In simple terms, the purpose of an index is to improve the efficiency of data queries, just like the table of contents in a book. If you have a 500-page book and want to quickly find a specific piece of knowledge without relying on the table of contents, it would probably take you a while. Similarly, for a table in a database, an index is essentially its “table of contents”.

Common Indexing Models #

The purpose of indexing is to improve query efficiency, but there are many ways to implement indexing, which introduces the concept of indexing models. There are many data structures that can be used to improve read and write efficiency, so let me first introduce three common and relatively simple data structures: hash table, ordered array, and search tree.

Here, I will mainly analyze the differences between these three models from a usage perspective.

A hash table is a data structure that stores data in a key-value format. By inputting the value to be searched, which is the key, you can find its corresponding value. The idea of hashing is simple: put the values in an array and use a hash function to convert the key into a specific position, and then place the value in that position of the array.

Inevitably, multiple key values will be mapped to the same value by the hash function. One way to handle this is to create a linked list.

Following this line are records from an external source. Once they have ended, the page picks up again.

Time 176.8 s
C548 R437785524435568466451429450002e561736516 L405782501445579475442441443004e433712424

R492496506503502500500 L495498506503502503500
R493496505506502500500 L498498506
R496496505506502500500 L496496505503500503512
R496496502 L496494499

For example, suppose you are maintaining a table of ID card information and corresponding names, and you need to find the name corresponding to a certain ID card number. The diagram below shows the illustration of the corresponding hash index:

In the diagram, User2 and User4 have the same value “N” calculated based on their ID card numbers, but it’s not a problem because there is a linked list following it. Now, if you want to find the name corresponding to the ID_card_n2, the steps would be: first, calculate “N” using the hash function for ID_card_n2, then traverse in order to find User2.

Please note that the four ID_card_n values in the diagram are not in increasing order. The advantage of this approach is that it is fast to add a new User, just append it to the end. However, the disadvantage is that because it is not sorted, the speed of range queries in hash indexing is slow.

You can imagine that if you now want to find all users whose ID card numbers are in the range [ID_card_X, ID_card_Y], you have to scan all of them.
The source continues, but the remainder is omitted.